The people – the collective we – will take up the publishing mantle, and will continue documenting the vagaries of the planet. Millions of blogs already exist, with millions of other micro-bloggers using Twitter, Tumblr, and 12 Seconds as their publishing medium.

Will Blog for Love

The vast, vast majority of these do-it-yourself publishers (like me) are unpaid, and are committed to producing content for some combination of enjoyment, point of view, business development, and narcissism. Because there aren’t advertiser and subscriber dollars at stake (and because most published content is from a first-person, individual perspective) bloggers and micro-bloggers adopt a narrow topical and/or perspective focus. The theory goes: “If I’m doing this for free, I’m going to write about what I like, and what I’m interested in, period. Further, the best way to stand out in a sea of blogs is to go narrow and deep, not wide and shallow.”

It all makes sense, which is why you have hyper-targeted blogs along the lines of “Left-handed Vampire Circumstance” that you wouldn’t find in newsprint or magazines. I’m not more pro-vampire than the next guy, but if the future of publishing is for consumers to curate their media and cobble together their own morning read from a series of Kindle-delivered RSS feeds (and it is), is there a future for dissent?
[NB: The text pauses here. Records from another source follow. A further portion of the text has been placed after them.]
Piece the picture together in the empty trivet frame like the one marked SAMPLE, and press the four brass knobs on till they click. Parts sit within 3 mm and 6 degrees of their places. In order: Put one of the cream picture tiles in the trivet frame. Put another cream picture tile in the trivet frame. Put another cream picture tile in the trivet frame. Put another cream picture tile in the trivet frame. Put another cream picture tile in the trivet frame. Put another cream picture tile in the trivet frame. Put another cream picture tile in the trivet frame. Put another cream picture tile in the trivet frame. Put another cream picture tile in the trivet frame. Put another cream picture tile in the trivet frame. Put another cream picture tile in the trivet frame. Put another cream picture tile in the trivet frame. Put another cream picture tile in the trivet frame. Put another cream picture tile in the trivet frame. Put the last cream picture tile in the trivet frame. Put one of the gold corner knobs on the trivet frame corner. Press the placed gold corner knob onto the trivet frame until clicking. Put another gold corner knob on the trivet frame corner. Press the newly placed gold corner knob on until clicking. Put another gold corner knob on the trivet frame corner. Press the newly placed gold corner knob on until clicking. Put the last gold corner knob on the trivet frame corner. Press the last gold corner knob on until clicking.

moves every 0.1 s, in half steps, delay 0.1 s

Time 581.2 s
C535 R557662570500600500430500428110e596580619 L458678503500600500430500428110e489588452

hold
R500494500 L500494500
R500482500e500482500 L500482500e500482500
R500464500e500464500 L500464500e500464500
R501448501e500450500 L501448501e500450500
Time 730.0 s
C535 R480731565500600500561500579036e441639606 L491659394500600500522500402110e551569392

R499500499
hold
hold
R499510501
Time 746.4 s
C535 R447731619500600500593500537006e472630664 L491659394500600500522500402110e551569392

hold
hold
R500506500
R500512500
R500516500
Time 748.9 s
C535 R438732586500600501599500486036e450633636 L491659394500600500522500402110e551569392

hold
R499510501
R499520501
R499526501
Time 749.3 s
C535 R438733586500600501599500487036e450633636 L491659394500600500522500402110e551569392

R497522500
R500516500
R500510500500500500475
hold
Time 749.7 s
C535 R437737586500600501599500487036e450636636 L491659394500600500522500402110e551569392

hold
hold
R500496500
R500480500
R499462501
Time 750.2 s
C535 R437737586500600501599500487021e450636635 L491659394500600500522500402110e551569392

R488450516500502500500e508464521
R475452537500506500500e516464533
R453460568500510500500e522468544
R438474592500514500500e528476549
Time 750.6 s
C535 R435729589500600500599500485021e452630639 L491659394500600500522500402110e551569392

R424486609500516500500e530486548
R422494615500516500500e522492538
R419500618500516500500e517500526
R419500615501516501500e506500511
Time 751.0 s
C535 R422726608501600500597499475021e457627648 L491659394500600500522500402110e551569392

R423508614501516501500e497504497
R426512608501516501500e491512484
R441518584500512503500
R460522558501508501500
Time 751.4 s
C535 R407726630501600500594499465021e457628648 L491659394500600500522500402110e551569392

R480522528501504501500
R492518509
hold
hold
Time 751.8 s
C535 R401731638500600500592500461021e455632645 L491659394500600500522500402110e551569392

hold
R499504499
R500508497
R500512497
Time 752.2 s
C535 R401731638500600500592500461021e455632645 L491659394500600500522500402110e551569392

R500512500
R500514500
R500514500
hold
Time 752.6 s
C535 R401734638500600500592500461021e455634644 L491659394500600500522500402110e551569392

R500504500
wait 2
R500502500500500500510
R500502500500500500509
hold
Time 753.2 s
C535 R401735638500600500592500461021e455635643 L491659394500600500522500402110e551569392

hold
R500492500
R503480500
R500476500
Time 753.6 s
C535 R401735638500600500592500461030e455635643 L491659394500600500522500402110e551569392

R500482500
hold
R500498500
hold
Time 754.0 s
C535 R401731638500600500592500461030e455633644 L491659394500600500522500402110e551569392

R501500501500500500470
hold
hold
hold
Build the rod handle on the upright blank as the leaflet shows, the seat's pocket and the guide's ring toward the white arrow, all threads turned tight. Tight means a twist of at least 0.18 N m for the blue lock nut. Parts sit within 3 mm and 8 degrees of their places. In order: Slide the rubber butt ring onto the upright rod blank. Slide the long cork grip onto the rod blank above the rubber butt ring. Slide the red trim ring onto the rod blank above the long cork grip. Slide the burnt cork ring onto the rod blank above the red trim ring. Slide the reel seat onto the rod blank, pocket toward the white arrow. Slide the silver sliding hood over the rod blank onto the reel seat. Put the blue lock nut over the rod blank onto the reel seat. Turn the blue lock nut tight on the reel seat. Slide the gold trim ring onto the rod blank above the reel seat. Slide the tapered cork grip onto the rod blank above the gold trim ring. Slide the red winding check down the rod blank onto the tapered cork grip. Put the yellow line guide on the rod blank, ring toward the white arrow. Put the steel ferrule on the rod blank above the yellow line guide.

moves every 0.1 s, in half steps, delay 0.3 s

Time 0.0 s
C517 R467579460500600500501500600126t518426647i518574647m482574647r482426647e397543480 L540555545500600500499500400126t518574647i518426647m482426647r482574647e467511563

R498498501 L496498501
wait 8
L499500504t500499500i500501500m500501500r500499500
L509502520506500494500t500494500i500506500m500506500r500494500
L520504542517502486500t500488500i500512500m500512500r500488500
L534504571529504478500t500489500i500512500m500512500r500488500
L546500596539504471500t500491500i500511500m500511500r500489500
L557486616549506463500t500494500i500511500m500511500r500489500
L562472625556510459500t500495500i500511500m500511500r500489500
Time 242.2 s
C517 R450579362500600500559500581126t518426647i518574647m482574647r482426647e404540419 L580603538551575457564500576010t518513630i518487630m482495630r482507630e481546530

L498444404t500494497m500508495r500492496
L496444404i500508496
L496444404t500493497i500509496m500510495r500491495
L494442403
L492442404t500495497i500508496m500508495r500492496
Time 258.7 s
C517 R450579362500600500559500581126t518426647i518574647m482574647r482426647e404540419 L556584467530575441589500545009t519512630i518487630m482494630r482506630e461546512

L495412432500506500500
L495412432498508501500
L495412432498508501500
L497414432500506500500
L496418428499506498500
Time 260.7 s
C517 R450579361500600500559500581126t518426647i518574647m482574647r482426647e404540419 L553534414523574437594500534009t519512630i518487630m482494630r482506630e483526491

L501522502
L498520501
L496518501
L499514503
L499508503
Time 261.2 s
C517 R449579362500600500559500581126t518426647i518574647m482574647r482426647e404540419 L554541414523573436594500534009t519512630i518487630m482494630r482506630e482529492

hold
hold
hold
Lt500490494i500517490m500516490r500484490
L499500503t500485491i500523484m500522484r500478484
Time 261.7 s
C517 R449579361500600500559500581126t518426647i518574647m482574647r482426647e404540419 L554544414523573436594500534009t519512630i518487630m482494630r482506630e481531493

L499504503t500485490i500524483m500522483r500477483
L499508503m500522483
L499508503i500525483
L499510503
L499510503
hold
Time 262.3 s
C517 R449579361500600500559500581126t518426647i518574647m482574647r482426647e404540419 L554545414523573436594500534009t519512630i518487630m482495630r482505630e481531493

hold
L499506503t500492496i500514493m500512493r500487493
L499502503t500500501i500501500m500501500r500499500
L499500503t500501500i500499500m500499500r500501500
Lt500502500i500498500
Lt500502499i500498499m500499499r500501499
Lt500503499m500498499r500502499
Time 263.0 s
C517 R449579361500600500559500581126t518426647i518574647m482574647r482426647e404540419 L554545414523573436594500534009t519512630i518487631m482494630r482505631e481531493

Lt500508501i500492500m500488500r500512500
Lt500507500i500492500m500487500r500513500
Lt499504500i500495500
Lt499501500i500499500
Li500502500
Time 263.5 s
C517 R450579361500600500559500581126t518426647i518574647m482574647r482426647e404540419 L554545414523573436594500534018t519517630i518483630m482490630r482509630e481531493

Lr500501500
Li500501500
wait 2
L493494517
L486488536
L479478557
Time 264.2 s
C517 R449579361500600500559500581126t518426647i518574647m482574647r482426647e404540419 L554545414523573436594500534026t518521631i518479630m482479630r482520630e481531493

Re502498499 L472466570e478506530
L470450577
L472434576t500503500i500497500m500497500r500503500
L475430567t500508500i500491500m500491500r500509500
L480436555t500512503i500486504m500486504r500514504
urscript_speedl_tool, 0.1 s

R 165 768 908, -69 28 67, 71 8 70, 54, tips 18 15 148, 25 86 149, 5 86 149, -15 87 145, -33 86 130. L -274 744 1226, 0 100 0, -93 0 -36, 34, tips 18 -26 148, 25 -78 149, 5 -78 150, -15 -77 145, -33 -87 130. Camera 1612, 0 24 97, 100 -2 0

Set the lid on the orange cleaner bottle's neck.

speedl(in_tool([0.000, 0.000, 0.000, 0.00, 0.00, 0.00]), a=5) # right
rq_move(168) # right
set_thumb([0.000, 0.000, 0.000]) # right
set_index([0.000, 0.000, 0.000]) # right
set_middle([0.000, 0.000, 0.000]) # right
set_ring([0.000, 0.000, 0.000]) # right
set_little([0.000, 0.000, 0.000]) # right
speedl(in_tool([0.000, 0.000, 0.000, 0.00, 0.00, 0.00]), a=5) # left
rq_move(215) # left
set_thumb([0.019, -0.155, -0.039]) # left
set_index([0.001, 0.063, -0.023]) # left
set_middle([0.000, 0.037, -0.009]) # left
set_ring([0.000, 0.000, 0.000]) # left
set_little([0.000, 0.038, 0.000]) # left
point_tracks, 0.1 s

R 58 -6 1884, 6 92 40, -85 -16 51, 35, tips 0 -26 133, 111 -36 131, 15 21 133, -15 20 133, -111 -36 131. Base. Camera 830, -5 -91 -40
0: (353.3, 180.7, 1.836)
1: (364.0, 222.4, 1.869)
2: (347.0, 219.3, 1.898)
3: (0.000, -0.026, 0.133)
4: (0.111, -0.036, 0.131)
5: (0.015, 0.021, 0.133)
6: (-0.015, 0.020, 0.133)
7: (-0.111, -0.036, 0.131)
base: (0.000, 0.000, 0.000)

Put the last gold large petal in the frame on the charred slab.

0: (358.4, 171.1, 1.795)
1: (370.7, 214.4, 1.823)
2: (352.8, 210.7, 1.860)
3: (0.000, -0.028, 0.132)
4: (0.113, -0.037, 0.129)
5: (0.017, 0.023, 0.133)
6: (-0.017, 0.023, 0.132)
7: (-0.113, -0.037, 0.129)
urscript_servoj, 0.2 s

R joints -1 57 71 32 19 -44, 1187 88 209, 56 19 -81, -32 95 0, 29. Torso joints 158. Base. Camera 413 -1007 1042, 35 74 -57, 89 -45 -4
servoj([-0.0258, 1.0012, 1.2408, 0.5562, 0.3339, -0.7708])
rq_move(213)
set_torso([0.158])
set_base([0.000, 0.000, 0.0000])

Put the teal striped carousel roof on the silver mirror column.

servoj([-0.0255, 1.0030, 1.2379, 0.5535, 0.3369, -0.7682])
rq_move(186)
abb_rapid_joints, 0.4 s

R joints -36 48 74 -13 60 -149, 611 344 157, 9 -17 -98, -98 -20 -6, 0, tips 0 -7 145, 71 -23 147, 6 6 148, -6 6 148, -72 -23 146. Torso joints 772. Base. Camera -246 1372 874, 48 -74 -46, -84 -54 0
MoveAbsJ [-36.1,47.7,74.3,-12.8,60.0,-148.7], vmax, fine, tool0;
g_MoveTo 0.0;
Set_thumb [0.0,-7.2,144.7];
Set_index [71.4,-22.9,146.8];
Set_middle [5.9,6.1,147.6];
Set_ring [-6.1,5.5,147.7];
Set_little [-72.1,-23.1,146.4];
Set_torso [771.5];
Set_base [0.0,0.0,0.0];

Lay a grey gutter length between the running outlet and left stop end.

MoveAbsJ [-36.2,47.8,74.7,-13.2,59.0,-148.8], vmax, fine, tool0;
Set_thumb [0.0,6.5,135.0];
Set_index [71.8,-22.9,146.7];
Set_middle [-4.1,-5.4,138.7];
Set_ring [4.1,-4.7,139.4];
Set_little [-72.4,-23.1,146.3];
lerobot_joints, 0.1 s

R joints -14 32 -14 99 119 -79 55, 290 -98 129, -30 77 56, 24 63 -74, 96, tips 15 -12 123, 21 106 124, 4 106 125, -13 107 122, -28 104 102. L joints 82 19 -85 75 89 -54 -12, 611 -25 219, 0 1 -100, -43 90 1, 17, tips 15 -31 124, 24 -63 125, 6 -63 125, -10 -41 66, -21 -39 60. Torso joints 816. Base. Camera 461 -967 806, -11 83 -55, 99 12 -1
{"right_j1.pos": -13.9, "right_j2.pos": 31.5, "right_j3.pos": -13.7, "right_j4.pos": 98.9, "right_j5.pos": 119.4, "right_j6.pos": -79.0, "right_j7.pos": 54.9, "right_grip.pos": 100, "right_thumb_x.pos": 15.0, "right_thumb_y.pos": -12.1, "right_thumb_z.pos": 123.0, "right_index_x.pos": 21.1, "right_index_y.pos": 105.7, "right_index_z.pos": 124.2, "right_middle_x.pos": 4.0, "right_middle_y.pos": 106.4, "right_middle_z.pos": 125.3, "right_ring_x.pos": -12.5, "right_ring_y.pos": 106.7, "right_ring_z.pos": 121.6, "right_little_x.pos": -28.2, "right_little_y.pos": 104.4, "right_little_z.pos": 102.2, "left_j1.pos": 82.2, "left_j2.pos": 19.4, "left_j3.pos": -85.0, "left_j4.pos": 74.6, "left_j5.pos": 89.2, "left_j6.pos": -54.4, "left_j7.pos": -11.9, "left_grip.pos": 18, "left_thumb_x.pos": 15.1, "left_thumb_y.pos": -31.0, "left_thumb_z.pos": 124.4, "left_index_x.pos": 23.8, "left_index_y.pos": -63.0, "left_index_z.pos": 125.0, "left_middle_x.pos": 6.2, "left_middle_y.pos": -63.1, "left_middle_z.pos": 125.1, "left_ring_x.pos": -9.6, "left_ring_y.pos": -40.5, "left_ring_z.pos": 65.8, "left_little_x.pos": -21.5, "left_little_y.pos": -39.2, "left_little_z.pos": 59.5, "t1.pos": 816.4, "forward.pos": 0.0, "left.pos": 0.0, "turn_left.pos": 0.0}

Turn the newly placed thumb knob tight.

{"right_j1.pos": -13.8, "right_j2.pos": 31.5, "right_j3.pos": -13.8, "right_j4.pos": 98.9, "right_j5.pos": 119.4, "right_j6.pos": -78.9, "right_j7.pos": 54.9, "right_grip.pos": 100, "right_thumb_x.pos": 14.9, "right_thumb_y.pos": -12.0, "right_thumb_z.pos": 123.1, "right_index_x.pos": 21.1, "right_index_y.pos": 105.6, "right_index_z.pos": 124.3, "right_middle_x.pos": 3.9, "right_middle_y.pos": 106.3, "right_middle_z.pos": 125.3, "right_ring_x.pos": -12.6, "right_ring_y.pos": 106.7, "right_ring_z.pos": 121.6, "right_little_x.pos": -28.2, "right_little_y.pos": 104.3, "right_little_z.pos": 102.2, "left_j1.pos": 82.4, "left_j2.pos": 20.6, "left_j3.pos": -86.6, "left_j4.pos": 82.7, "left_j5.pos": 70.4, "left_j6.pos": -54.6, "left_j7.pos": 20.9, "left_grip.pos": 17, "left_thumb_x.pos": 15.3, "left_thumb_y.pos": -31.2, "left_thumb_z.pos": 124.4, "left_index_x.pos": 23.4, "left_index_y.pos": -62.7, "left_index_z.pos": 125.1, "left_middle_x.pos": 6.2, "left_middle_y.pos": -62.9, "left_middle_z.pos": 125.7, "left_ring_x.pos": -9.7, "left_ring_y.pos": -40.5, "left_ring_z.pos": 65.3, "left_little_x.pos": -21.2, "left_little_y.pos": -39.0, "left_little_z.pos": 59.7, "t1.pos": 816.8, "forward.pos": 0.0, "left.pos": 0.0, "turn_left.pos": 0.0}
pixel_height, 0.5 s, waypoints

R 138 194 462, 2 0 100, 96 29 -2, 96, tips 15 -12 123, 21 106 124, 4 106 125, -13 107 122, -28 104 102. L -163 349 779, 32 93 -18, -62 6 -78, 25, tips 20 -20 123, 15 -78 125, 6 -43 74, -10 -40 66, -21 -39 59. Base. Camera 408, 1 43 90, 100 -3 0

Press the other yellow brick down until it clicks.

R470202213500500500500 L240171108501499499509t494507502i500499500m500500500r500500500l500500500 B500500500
I Read This, So It Must Be True

The attraction of self-fulfilling points of view is longstanding and obvious. You need only look at the described political leanings of Fox News and MSNBC viewers to understand this phenomenon. You know who reads Guns & Ammo? Hunters. (and possibly mercenaries). You know who reads Convince & Convert? Marketers, interested in social media. (and possibly mercenaries). As a publisher, this ability to hyper-target to my audience is exciting. As a citizen, it scares the crap out of me.

What I’ve always appreciated about newspapers, news-oriented magazines, radio news, and even (gasp) television news, is its collective ability to tell me things I don’t already know, about things I don’t necessarily pay attention to, with a point of view I don’t consistently share. Because traditional, trained journalists and editors are in the business of providing a broad spectrum of information (whether by creed or because they have a lot more space/time to fill than bloggers), they incidentally introduce their audiences to information that they wouldn’t necessarily seek out. It’s passive education, but it’s education nonetheless.

blog-strategy-sneechesWithout this type of broad journalism, when we subscribe to only the information we want and vote down or unsubscribe from the rest, don’t we create for ourselves an echo chamber, disguised as information? If the only perspectives we’re exposed to are those that we’ve personally determined are appropriate and desirable, what happens to dissent and discourse? The interconnectedness of the world is exhilarating and amazing, but we’re unwittingly creating a Sneeches scenario whereby those that read the same blogs and participate in the same social networks are good and righteous, and those that do not are wrong and wicked.

I’d rather be informed than correct, and if there is scarce broad journalism, and no editors, who will make us take our informational medicine?